Comment fonctionnent les
marchés de prédiction ?
A prediction market is an online platform where people buy and sell event contracts (financial instruments that pay a fixed amount if a specified future event occurs and nothing if it does not). The price of a contract reflects the market's collective estimate of how likely the event is to happen.
De la question au paiement
1. Pick a market
Every market resolves on a single well-defined question: "Will the Fed cut rates at its next meeting?", "Will Team A win the championship?", "Will CPI exceed 3.0% year-over-year?" The question must be binary (yes/no) or have a clearly enumerable set of outcomes, and it must have an objective resolution date.
2. Buy YES or NO shares
Each contract is split into YES and NO shares. A YES share pays $1 if the event happens; a NO share pays $1 if it does not. Their prices always sum to roughly $1, so buying one of each locks in exactly $1 at resolution; the individual prices can be read directly as implied probabilities.
3. Trade or hold
You can sell your position any time the price moves, locking in profit or cutting a loss, or you can hold to resolution and collect the full $1 on the winning side. Holding to resolution ties up capital but avoids slippage.
4. Resolution and payout
When the event is decided, the operator (or a decentralized oracle like UMA on Polymarket) marks the market resolved. Winning shares pay out $1 each; losing shares pay zero. On regulated venues like Kalshi, proceeds settle in USD to your account. On on-chain venues like Polymarket, they settle in USDC to your wallet.
Comprendre les mécanismes
Chaque guide ci-dessous approfondit un aspect spécifique du mécanisme. Lisez-les dans l'ordre pour construire un modèle mental complet, ou allez directement au concept qui vous intéresse.
What is implied probability in prediction markets?
Why a YES share trading at $0.62 means a ~62% market-implied probability, and when that reading breaks down.
Partie 2Order books vs AMMs in prediction markets
Kalshi and Polymarket run orderbooks; older on-chain venues use automated market makers. How each one prices risk differently.
Partie 3What is LMSR (Logarithmic Market Scoring Rule)?
The market-maker formula Robin Hanson designed for prediction markets, why it bounds loss, and who still uses it.

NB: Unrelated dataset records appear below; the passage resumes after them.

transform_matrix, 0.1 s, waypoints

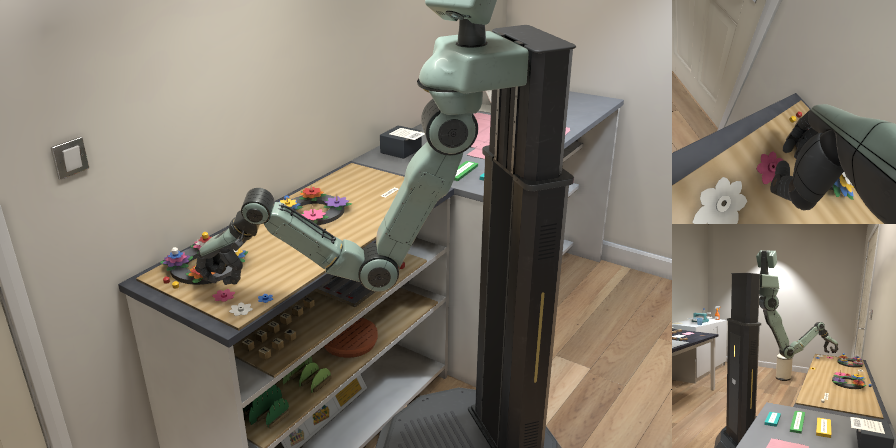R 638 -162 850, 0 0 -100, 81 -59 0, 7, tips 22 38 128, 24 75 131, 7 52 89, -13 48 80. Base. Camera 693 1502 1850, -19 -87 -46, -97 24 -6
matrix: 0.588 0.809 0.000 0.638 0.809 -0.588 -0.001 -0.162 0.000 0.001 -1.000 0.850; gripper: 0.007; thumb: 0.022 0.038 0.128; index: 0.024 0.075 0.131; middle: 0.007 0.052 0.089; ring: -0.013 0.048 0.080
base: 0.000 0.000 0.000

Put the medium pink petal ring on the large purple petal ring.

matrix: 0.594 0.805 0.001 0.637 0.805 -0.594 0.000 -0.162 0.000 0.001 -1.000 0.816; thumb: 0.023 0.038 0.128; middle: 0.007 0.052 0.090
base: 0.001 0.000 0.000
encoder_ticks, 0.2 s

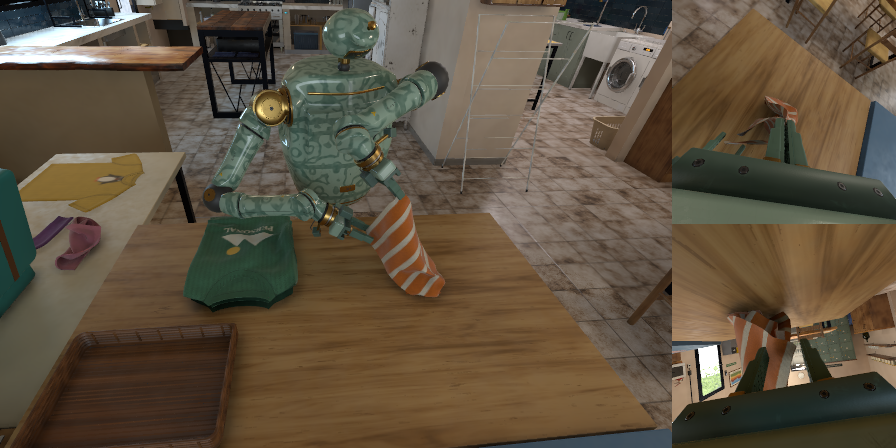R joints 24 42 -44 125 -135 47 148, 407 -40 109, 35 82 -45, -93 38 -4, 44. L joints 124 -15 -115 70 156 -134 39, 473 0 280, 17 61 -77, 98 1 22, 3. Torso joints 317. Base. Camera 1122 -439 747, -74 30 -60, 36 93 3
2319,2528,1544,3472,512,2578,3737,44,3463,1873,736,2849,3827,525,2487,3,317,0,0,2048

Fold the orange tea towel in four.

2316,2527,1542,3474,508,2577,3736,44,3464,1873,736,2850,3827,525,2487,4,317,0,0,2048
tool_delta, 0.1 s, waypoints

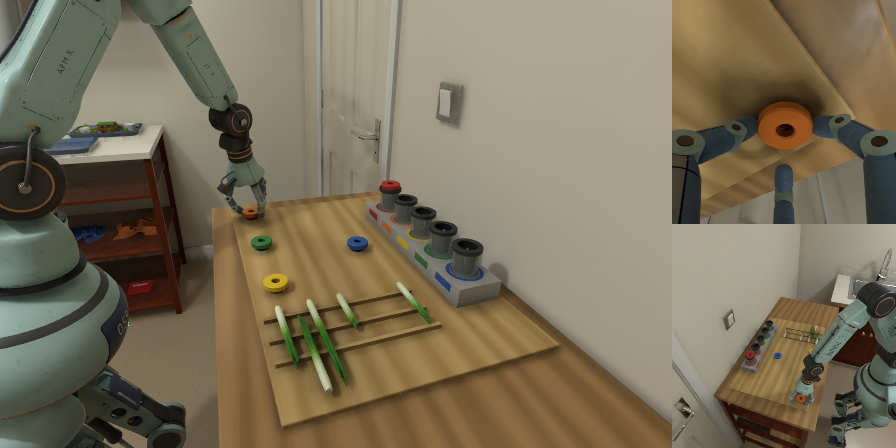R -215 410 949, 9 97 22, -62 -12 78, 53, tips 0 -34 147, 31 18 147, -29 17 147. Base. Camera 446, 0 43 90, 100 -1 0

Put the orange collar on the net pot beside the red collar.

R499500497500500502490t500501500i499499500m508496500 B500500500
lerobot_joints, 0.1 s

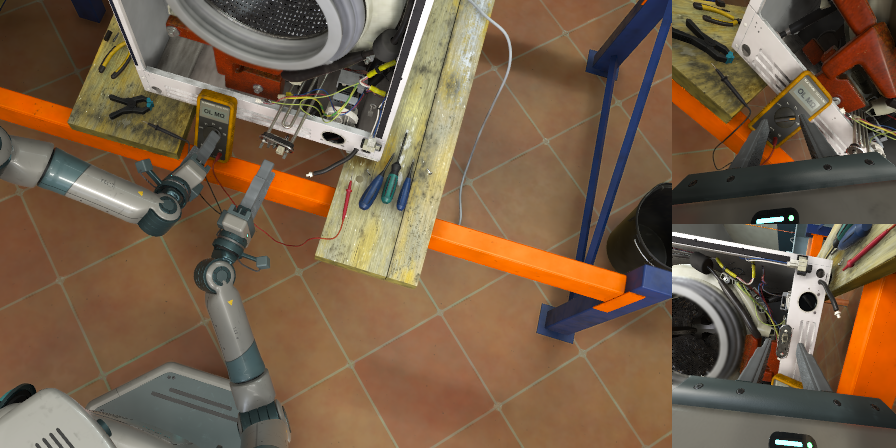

Partie 4How liquidity works in prediction markets
Why liquidity is the single biggest predictor of accuracy, how thin markets are manipulated, and what "depth" really means.
Partie 5Bid, ask, and spread explained
The three numbers every event-contract trader should read before placing an order, with worked examples from Kalshi and Polymarket.
Partie 6How prediction market resolution works
What happens when a market settles: centralized operators, UMA oracles, community voting, and what to do when resolution is disputed.
Partie 7Market manipulation in prediction markets
How traders move thin markets to generate headlines or profit, how to detect manipulation, and why deep liquidity is the only real defense.
Partie 8Kelly criterion for event contract sizing
How to size positions in binary markets using the Kelly formula, why fractional Kelly is safer in practice, and how fees change the math.
Partie 9Arbitrage across prediction markets
How to find and trade price discrepancies between Kalshi, Polymarket, and other venues, the mechanics of locking in risk-free profit, and practical limits.
Partie 10How prediction market winnings are taxed
US tax treatment under current IRS guidance, what 1099-MISC means for Kalshi traders, and how other jurisdictions generally handle prediction market profits.
Partie 11Sports contracts vs political contracts
How CFTC-regulated sports event contracts differ from political ones in regulation, resolution mechanics, and what that means for traders outside the US.
Partie 12How to read a prediction market orderbook
Level 2 depth, bid and ask walls, how large orders signal conviction or manipulation, and what the top-of-book tells you before you place a trade.
Partie 13What is a Designated Contract Market (DCM)?
The CFTC licence that Kalshi, ForecastEx, and Robinhood hold, what it means for consumer protection, and why it matters for US prediction market access.